From The South
Portraits: Punta Arenas and Valparaíso

By: Vicente González Mimica
Curated by: Fabian Goncalvez
Presented by: AMA | Art Museum of the Americas

The artist presents black-and-white portraits from two cities in the south of Chile. Like in the Charles Dickens novel A Tale of Two Cities, one city (London) is described as law-abiding and orderly— analogous to how the artist presents Punta Arenas—and is contrasted with a largely politically agitated city (Paris), which is how González sees Valparaíso. As the artist describes: “The city is violent to me at first sight, perhaps with the character of who has made himself. It grows every day like the jungle that penetrates its streams in all the hills that make it up to reach the sea. It is not planned, it only occupies the spaces left by nature, like plants in an abandoned garden.”

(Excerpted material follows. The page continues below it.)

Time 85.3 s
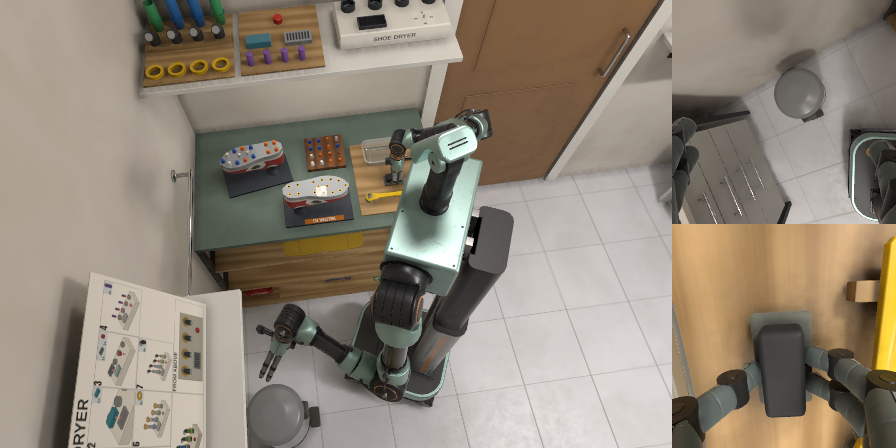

In González’s Liceo series, he celebrates the individual achievements of each student, while seeing the fruits of hard work of families, teachers, and friends. They have been suspended in a time defining adolescence and hope. These students’ portraits in school uniforms, in long Liceo hallways and in workshops wearing trade uniforms, is reminiscent of a hopeful past. It is as if González were evoking the ancestors who arrived to these shores to fulfill dreams and prosper. As Alfred Doblin wrote on August Sanders’ portraits of German people: they are a maximized expression of the combined efforts of a social class, where the greatest achievement is the taming of individuality. He adds that it was their desire to succeed that brought them to this point, and that belonging to this place ultimately held them back as people.